Annually, 100million (WHO, 2017) are driven to poverty because of the cost of taking care of patients. There are catastrophic outcomes. The WHO estimates that about 150million world catastrophic healthcare annual. In many instances, high out of pocket payments are a result of low government spending. But in countries where UHC is operational, there is equitable access; everyone is covered, affordable and minimum financial ruin. Three main challenges to UHC as reported by the WHO are insufficient funding, inefficiency, and reliance on out of pocket payments. Ghana has adopted a health financing strategy to propel the level of progress toward UHC. To achieve a breakthrough, we need to relook the subsidy base of our NHIS.

Equity measures to ensure a safety net for the poor should be established by paying for their healthcare and providing transportation and food subsidies. This is a pro-poor health financing strategy just like the NHIS is meant to be. Its main objective should be to reduce the cost of living by the poverty line (poor). When they are sick and seeking care, they are put into insecure positions because they face a double burden of losing health and money.

The efficient use of scarce resources The WHO estimated that between 20% and 40% of all healthcare expenditures is spent through the use of these types of medicines. Medicines account for 65% of hospital expenditure in some countries or 40% of total health expenditure. More money for health and health care.

UHC can not be achieved in isolation from other social health determinants such as education and income. By investing in health and education, we are improving the quality of lives of the beneficiaries. Requirements for a health insurance scheme for the health care of a child or for the health of a child or for the health of a child.
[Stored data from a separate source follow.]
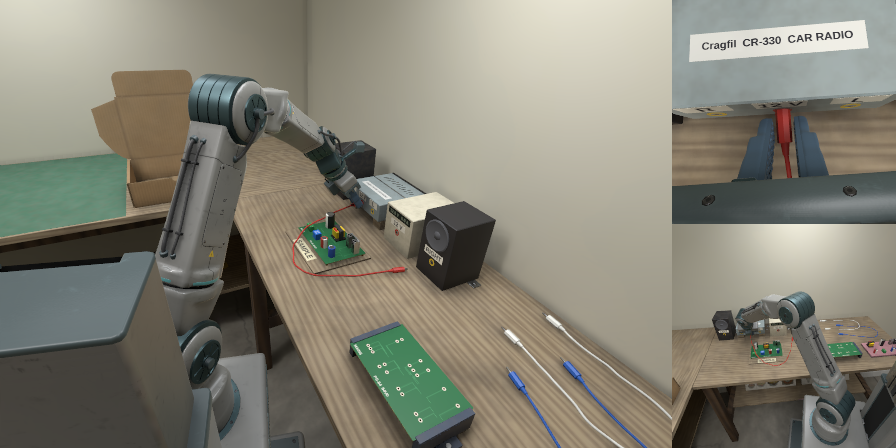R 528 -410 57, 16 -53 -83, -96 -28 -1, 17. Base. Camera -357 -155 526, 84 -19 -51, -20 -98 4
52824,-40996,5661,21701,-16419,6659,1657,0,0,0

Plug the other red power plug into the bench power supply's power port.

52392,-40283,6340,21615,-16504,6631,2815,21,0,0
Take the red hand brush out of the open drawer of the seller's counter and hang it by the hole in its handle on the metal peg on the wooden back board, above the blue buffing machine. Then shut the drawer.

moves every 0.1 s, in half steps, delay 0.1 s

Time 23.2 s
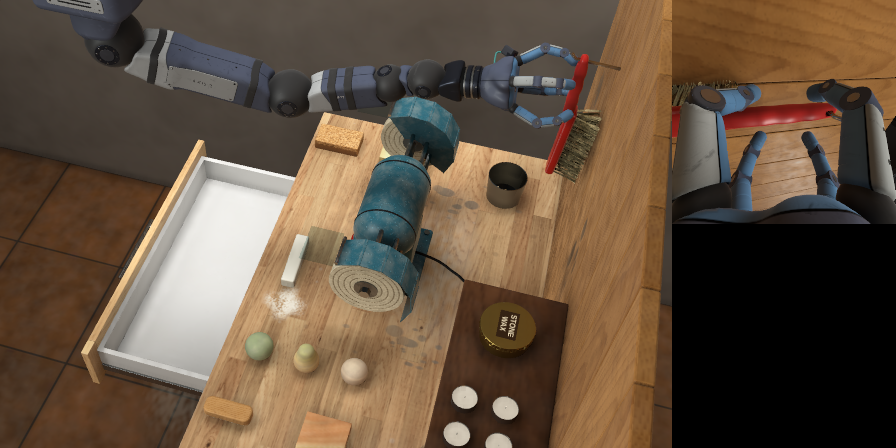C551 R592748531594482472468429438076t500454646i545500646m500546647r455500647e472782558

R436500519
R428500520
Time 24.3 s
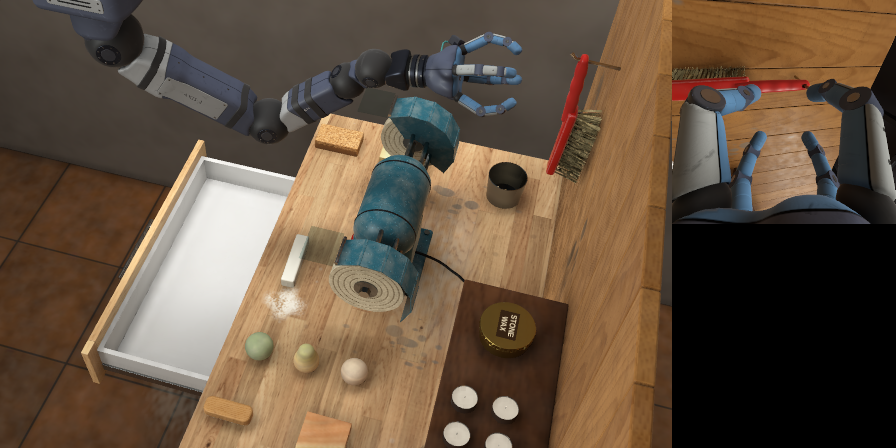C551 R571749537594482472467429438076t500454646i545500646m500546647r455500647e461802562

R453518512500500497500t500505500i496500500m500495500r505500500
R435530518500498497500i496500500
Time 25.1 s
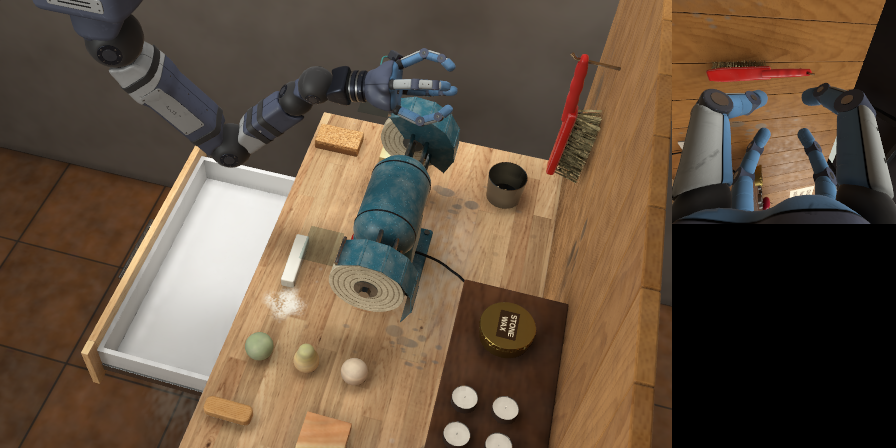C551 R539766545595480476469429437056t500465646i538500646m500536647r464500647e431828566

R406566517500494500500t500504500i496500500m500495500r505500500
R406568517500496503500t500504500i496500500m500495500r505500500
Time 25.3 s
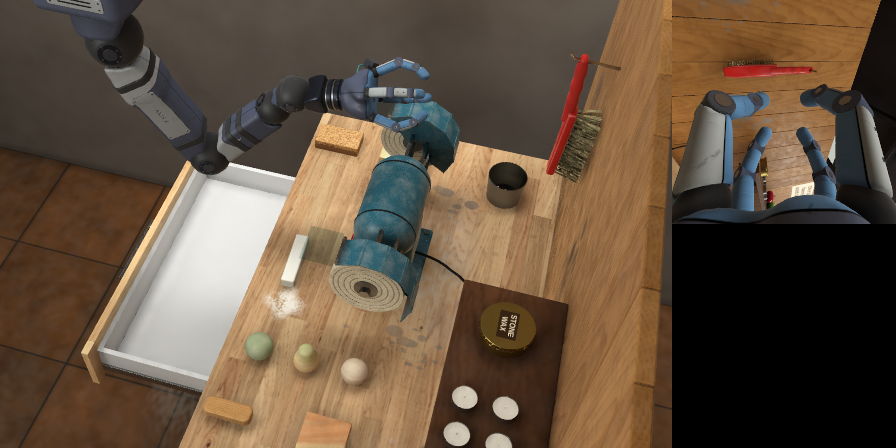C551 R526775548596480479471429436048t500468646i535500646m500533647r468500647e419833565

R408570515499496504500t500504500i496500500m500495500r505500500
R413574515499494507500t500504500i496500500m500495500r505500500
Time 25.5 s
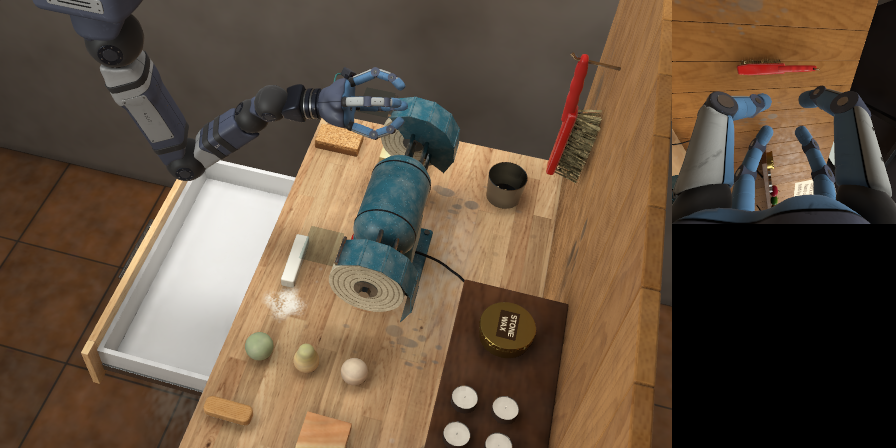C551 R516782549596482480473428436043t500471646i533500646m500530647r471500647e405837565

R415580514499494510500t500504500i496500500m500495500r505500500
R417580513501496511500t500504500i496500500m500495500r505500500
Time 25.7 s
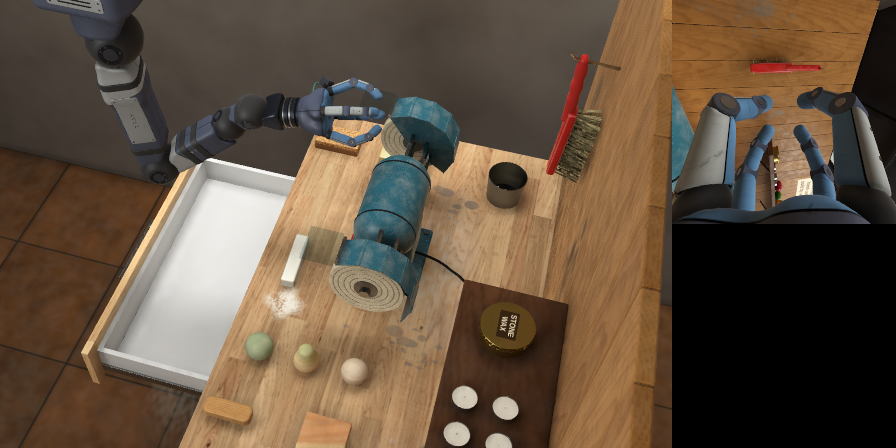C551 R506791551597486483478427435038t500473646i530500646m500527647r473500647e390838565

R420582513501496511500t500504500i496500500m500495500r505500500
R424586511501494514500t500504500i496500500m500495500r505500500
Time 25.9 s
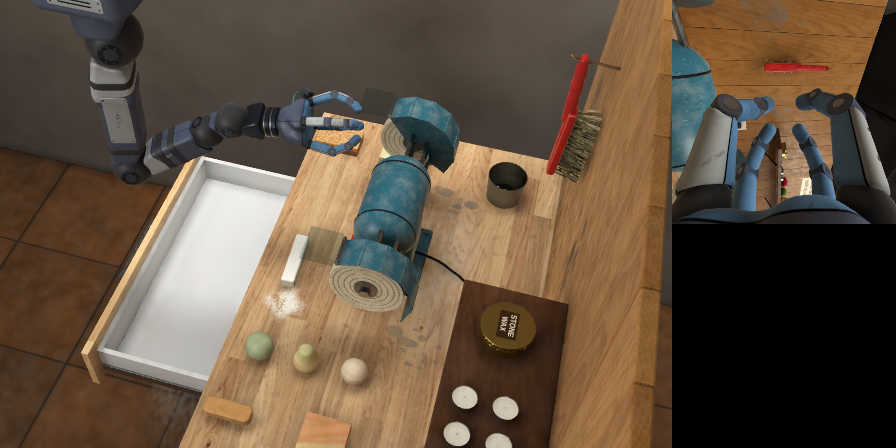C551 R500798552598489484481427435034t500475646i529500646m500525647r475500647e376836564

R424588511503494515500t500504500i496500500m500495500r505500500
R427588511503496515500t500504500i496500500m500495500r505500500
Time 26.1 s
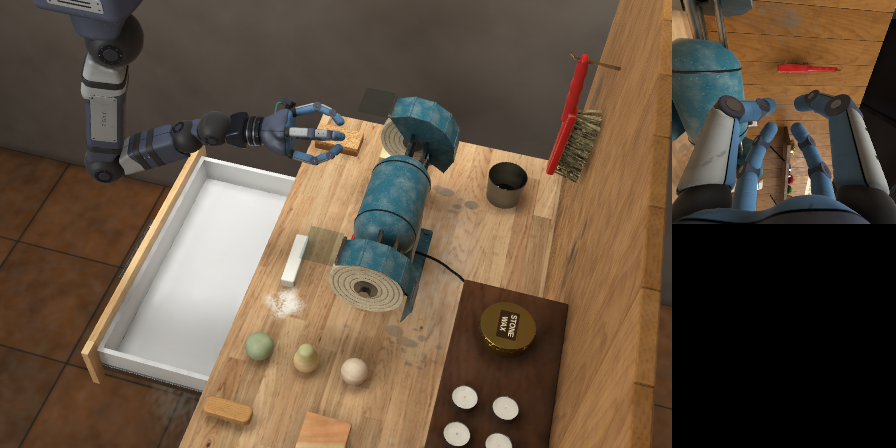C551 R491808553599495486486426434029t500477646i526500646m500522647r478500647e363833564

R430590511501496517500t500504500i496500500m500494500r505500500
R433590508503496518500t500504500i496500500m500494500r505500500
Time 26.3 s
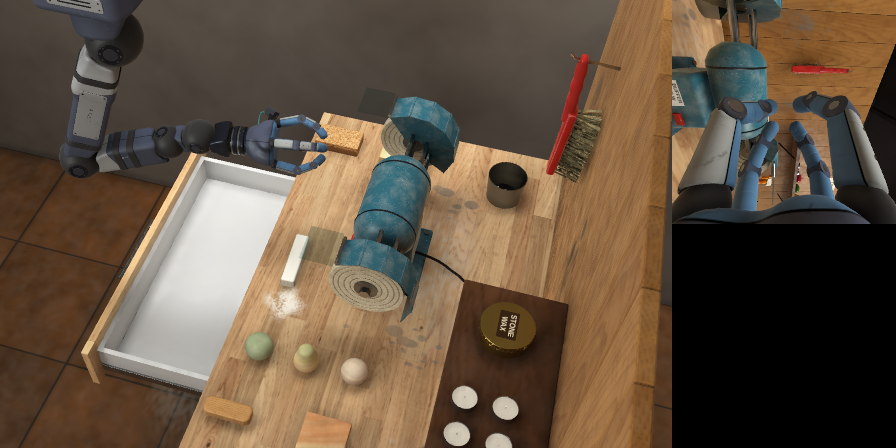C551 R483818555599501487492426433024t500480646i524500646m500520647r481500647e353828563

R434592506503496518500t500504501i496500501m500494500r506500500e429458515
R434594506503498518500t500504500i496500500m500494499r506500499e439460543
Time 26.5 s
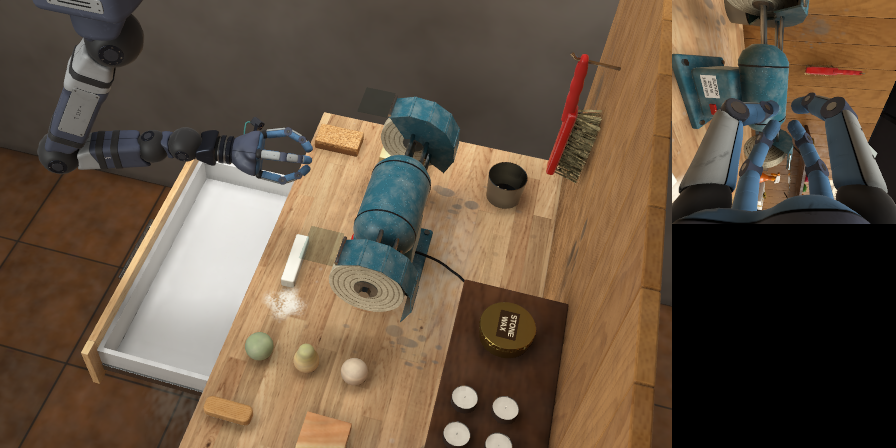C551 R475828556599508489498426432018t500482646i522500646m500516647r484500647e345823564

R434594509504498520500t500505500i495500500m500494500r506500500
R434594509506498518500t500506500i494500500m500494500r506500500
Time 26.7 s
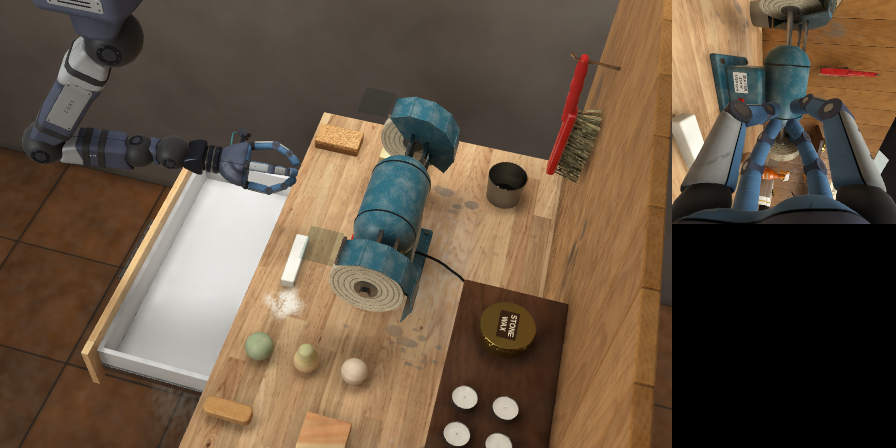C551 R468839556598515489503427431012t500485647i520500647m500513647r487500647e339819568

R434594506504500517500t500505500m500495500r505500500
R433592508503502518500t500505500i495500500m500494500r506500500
UHC is vital for economic growth, security, and social solidarity. To let the public know that achieving UHC is not a dream but a realistic goal. , OOP (out of pocket payment) and more efficient and equitable health financing systems than UHC support. With these, we can always wake up having a better day, productive, healthier and feeling financially secure.

UHC is 100% achievable to everyone everywhere. To make a reality, we need to be fully funded, health and safety of the system, accountability, access to water and sanitation, adequate nutrition, and other social determinants of health, peace and security , and civil society engagement. Health is a fundamental human right. A healthy population ensures a prosperous nation and therefore we need to ensure full funding, strong health systems and equitable access to achieve UHC.